“After college I went on a road trip as a ‘carnie,’ a carnival worker, to Northern California, Oregon, and Washington,” Saijo says. “After being on the road for eight months, I stopped off at Weed, California, in a campground, and had an emotional breakdown.”
“I had reached a fork in the road where I felt I had to make a decision, either remain a carnie or dedicate my life to becoming a dedicated working artist,” he explains. “Five beautiful horses way in the distance from the ranch next door came over and I was comforted by these horses reassuring me that I was making the right decision, and that the spirit will not let me down. I literally looked at myself in the mirror (in the 40-foot house trailer that was parked next to the horse ranch), when I made the decision to dedicate my life to fine art and proceed with my art career.”
In the years since, Saijo has established an impressive track record that includes numerous solo and group exhibitions and honors.
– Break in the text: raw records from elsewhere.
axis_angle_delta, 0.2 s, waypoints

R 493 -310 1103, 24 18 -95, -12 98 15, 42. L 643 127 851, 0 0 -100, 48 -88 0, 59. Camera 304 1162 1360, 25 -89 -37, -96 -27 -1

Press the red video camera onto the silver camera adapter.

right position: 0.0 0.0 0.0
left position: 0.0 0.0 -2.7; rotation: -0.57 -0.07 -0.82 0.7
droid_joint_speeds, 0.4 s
Born and raised in Los Angeles, Saijo drew upon his influences by media culture (i.e., books, television, movies, magazines) and incorporated media into his art. Materials such as pages from old books become elements in visually striking, multilayered artworks that explore how history and human memory are affected—and often distorted—by textbooks and newspapers and other forms of media. Through his art Saijo has also explored ethnic and cultural themes, including his own Japanese ancestry.
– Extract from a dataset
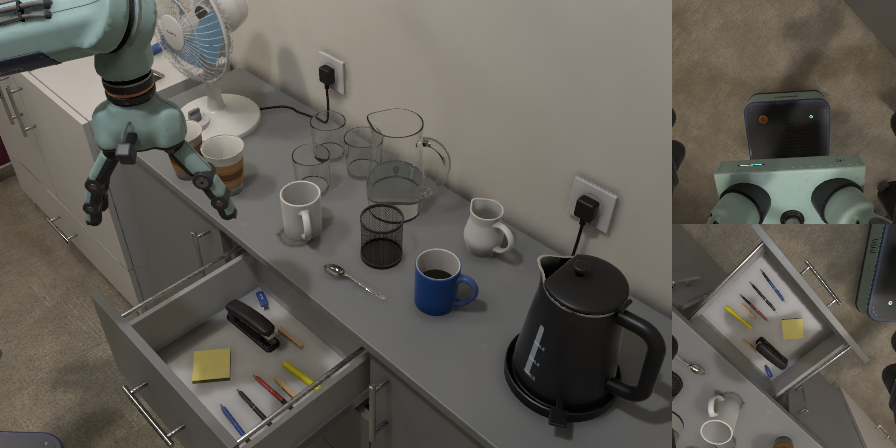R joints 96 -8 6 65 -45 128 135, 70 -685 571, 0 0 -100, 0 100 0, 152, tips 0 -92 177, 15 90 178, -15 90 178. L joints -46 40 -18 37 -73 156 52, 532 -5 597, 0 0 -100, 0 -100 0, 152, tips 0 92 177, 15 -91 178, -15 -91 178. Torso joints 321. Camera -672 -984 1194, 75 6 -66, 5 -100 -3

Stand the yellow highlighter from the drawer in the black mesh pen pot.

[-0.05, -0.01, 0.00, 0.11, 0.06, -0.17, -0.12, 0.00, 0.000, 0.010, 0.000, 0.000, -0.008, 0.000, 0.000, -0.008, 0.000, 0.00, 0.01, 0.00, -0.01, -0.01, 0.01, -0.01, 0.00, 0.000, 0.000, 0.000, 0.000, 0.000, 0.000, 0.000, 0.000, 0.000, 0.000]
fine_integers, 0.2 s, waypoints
Saijo is one of the contemporary artists featured in the Japanese American National Museum’s exhibition, Instructions to All Persons: Reflections on Executive Order 9066. The exhibition juxtaposes art with historical content about President Franklin D. Roosevelt’s 1942 directive that led to the unconstitutional incarceration of more than 120,000 Japanese Americans during World War II. National debates about recent presidential Executive Orders targeting specific ethnic groups, as well as about the veracity and objectivity of America’s news media, have made both the exhibition and Saijo’s art timely.
The mainstream media industry is losing its credibility, Saijo says. He cites both the changing attitudes of younger generations and controversial breaches, both intentional and not, of classified information by players such as WikiLeaks as factors ushering in a new era.
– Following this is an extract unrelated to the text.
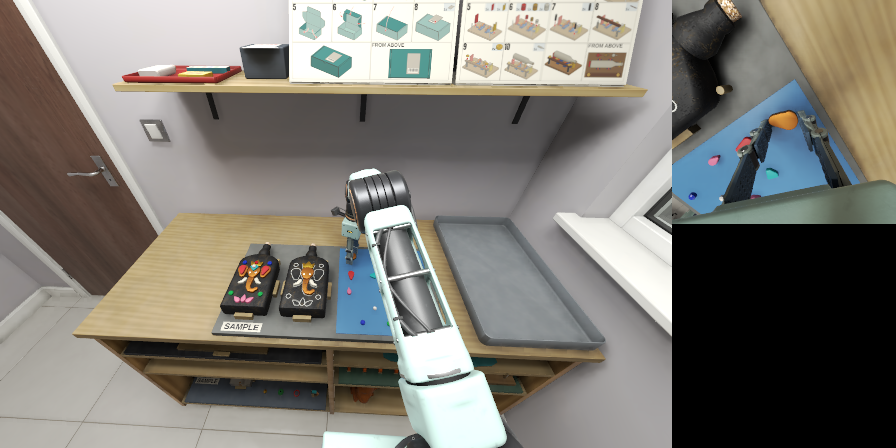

“I have noticed interesting patterns in term of world view between various generations,” Saijo says. “Mainstream media had a grip on the world view for the past 60 years with television and radio. Most people who grew up with television continue to passively watch television. Whereas the younger generation and young adults who ended up spending more time in front of a computer than a television screen receive a wider variety of information and take a more proactive approach to research and seeking out of information.”
“It seems like people of all ages react to my work,” Saijo says. “How they relate to it really depends on the history of the viewer. If the viewer is familiar with having read a particular book used in the piece it would have a different set of meaning. Or the viewer may see the main image and background pages as texture and take a different approach, more like distant reading. For some it sparks a conversation, and the conversation is what’s meaningful. The work can serve a departure point for discussion.”
“If we can learn to unlearn the programming of cultural assumptions, and begin to realize that we’ve been conditioned to believe in what is to be reality, we learn to peel the layers back and see what is happening for what it is,” Saijo says. “There is a lot of manipulation happening in the mainstream media in the past few years, journalism is no longer what it used to be, there is a lot of effort in the media to shape stereotypes and direct public opinion.”
Questioning assumptions and pushing boundaries have been recurring themes in Saijo’s art practice, which he initially developed through studies at Pasadena City College and ArtCenter College of Design. “At Pasadena City College, I had an instructor named Ben Sakoguchi who encouraged me to pursue fine art. I had a lot of emotional energy built up inside me. He inspired me to start collecting things, break things apart, put things together that don’t go together, and create new meaning out of it. I realized that there are no set rules to art, except the rules that we create for ourselves. It was important to see that it was possible that a Japanese American guy can become a working artist, and to make art about where we come from despite all the prejudice and discrimination we experienced.”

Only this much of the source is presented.